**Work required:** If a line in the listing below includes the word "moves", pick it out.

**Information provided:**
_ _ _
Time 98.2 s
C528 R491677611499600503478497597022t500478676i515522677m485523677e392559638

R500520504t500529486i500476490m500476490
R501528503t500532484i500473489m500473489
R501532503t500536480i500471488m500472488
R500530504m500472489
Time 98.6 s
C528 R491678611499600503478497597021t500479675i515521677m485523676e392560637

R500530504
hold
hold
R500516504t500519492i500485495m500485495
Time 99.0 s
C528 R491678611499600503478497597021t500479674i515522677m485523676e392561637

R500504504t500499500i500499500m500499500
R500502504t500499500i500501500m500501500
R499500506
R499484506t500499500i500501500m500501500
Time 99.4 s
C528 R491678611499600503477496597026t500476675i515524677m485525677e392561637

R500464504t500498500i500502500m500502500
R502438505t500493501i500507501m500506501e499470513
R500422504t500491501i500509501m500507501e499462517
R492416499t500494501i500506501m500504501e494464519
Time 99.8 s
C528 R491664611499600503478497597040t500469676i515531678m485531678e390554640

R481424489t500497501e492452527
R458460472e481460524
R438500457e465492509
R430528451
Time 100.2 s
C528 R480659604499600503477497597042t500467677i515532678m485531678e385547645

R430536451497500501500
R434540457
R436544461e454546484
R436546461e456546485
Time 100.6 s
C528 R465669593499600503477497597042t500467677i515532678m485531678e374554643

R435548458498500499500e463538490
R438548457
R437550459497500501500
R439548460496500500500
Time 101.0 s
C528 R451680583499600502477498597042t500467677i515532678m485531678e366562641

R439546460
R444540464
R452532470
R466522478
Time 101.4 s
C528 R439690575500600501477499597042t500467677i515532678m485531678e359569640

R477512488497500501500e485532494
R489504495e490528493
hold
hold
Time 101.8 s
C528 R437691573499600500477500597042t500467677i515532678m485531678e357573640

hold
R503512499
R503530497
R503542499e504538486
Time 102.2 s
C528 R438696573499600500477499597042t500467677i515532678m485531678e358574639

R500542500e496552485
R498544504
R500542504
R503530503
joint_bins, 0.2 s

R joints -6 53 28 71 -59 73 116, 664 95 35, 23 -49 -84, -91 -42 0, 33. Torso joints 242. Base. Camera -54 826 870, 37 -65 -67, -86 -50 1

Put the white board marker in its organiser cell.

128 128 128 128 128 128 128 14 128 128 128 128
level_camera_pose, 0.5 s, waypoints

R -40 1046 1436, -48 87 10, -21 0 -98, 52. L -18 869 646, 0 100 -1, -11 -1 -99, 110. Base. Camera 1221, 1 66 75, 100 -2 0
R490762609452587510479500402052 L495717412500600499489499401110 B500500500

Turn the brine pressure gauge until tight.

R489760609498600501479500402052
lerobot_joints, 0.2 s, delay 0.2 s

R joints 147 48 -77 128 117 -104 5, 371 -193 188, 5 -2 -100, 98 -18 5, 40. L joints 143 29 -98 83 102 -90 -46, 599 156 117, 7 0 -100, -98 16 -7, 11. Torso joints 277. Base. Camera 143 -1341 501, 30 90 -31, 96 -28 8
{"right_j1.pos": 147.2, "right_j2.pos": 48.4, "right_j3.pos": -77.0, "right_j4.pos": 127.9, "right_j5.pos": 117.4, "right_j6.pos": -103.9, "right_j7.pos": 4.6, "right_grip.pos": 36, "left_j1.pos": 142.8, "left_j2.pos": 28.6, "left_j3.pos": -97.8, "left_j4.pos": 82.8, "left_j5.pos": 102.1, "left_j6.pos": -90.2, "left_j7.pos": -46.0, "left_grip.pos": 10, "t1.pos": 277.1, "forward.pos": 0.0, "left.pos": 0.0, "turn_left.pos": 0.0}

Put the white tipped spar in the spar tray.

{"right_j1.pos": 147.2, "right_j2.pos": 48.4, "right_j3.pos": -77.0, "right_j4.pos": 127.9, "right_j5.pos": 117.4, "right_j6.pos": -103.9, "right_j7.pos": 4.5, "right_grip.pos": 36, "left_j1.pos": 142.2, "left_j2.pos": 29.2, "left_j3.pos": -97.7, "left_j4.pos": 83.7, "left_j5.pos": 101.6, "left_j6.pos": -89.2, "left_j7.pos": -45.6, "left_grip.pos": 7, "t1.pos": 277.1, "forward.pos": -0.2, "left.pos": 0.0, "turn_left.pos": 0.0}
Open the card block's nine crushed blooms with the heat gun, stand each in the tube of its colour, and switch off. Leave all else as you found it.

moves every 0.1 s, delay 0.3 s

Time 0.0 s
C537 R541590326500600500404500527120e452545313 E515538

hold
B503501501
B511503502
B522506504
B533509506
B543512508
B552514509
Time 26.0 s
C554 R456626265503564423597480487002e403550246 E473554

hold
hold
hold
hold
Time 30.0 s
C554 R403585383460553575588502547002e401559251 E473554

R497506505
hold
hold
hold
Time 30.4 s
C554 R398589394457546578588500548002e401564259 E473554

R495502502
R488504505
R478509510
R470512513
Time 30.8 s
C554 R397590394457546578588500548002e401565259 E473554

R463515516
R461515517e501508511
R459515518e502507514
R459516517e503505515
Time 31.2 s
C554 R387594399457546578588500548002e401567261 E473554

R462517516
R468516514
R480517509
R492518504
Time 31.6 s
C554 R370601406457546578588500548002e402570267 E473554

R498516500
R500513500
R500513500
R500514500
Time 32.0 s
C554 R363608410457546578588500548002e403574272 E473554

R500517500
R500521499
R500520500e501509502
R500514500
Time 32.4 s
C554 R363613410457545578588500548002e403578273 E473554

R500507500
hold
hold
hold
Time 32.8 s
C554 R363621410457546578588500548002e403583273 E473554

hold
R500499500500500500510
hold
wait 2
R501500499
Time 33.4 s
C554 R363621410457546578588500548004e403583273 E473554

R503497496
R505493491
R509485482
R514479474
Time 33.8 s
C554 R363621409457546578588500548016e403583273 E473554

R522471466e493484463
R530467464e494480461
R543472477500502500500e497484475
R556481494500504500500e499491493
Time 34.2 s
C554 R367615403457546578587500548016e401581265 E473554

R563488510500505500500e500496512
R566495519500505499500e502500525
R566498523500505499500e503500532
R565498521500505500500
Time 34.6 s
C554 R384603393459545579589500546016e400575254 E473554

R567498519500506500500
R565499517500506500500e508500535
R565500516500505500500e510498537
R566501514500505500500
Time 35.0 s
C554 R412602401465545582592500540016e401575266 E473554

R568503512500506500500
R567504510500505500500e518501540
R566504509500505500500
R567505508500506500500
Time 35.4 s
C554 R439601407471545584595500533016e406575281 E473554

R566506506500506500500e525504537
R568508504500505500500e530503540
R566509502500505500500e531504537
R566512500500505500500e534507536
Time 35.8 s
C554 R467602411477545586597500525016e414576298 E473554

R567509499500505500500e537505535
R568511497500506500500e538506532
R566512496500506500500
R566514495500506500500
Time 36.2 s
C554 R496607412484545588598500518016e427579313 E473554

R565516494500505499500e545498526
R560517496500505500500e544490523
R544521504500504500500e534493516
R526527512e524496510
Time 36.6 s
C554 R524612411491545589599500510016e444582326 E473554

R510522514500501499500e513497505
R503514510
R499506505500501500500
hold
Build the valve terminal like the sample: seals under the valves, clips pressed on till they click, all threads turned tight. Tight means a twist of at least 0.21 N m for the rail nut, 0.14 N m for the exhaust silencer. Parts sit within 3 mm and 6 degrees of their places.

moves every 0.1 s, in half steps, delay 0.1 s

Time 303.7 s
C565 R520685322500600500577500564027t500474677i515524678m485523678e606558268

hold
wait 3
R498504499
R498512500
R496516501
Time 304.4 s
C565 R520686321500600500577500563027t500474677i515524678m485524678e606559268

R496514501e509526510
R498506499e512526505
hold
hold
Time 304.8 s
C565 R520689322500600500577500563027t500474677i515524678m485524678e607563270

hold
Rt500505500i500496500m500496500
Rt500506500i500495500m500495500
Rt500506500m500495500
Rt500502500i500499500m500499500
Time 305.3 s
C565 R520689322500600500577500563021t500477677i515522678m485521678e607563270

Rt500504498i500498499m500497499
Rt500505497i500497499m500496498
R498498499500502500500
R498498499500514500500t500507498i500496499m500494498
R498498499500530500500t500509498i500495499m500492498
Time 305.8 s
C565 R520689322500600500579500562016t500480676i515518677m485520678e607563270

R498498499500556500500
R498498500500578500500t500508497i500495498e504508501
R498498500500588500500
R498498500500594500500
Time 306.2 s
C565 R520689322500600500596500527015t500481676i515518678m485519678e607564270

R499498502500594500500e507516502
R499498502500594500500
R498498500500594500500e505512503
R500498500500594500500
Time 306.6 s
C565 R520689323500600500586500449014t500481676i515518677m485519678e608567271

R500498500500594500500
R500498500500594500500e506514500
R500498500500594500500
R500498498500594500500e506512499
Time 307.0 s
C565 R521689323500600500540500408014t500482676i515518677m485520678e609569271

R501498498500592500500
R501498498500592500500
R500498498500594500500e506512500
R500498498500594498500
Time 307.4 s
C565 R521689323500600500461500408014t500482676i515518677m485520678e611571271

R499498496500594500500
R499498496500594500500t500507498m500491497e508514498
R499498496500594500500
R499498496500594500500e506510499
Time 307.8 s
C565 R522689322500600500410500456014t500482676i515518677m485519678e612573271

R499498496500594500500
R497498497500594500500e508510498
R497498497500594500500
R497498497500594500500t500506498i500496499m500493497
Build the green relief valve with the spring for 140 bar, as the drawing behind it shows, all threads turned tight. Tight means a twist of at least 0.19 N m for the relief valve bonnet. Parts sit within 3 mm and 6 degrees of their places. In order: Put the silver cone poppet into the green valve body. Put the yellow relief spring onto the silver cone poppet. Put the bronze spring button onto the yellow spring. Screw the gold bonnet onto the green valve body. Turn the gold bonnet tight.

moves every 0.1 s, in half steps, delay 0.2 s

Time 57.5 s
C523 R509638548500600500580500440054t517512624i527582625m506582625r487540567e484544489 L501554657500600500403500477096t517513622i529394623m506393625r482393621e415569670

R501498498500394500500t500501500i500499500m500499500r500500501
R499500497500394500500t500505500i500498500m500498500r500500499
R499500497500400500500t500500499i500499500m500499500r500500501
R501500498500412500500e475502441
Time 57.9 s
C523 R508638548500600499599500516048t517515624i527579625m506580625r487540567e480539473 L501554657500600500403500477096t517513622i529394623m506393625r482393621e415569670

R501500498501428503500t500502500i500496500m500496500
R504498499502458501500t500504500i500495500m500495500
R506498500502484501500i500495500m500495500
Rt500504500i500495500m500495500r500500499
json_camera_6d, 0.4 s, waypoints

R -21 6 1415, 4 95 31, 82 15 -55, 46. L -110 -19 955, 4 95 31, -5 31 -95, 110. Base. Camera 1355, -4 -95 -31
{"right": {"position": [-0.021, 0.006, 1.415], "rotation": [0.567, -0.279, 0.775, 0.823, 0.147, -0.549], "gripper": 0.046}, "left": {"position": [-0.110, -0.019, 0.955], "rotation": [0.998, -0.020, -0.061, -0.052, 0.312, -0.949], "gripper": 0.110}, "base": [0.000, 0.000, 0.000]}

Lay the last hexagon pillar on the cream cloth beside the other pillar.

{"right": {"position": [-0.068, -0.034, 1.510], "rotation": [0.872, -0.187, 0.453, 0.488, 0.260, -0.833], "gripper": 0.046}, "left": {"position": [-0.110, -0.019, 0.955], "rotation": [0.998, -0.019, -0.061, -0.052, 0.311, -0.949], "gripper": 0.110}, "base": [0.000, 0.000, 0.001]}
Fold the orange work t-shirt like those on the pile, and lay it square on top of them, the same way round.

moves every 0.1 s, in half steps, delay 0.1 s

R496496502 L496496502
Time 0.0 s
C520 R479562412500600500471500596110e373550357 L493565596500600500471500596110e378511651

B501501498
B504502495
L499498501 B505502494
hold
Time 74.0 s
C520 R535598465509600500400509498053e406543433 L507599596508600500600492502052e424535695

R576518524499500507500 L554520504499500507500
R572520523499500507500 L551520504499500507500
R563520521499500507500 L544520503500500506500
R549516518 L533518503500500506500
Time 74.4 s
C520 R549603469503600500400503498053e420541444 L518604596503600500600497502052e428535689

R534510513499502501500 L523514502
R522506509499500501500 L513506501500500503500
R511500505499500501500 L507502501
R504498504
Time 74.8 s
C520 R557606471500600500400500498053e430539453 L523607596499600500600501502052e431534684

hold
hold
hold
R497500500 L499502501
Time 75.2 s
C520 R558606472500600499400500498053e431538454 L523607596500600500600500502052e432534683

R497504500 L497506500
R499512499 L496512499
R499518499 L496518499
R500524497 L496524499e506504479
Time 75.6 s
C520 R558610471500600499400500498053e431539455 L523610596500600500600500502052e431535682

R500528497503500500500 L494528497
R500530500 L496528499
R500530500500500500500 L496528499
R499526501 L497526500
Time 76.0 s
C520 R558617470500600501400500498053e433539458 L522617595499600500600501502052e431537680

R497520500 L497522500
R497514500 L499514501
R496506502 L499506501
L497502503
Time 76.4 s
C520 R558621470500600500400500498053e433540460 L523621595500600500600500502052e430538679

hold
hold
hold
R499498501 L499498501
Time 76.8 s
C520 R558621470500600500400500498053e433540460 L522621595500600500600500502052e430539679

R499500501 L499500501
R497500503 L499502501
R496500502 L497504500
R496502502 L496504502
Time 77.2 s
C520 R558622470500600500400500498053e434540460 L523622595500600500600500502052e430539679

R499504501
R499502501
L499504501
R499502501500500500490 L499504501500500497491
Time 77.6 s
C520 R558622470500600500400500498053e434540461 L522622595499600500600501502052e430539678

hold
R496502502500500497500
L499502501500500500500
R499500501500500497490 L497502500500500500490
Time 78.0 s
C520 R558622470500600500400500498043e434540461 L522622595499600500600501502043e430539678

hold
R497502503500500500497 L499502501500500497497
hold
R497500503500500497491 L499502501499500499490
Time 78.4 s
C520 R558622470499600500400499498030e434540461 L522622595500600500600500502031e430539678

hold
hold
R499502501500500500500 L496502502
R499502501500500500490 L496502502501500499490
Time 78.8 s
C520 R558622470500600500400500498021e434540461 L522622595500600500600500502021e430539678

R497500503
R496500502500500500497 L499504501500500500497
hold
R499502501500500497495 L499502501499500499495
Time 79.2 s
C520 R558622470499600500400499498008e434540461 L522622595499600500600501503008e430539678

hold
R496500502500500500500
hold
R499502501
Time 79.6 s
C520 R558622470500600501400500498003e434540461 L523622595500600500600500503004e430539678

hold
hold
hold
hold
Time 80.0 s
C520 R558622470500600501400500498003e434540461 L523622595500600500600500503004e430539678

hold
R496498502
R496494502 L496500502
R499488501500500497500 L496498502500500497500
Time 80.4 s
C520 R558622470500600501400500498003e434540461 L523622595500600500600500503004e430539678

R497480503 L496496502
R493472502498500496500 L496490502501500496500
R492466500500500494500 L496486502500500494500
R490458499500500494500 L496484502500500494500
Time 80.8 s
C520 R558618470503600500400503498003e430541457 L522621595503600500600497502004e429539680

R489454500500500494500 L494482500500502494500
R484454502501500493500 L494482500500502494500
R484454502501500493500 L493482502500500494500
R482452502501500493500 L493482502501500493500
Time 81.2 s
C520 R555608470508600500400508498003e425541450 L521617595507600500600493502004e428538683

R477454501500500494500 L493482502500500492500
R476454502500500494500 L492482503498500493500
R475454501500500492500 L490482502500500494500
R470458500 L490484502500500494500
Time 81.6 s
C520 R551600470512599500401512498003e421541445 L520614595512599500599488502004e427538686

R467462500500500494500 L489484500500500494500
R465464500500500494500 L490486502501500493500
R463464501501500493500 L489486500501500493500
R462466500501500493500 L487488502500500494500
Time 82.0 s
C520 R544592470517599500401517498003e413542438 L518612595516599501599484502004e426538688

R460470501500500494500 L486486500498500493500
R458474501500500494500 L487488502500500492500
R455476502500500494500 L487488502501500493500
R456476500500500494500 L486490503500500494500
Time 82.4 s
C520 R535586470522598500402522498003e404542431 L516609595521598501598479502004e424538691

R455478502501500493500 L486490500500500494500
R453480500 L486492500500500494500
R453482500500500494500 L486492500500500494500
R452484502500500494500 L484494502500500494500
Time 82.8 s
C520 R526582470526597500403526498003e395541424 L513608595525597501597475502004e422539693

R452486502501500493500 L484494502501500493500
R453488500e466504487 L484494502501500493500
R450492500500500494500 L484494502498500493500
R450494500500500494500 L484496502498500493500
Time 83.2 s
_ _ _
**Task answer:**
moves every 0.1 s, delay 0.3 s
moves every 0.1 s, in half steps, delay 0.1 s
moves every 0.1 s, in half steps, delay 0.2 s
moves every 0.1 s, in half steps, delay 0.1 s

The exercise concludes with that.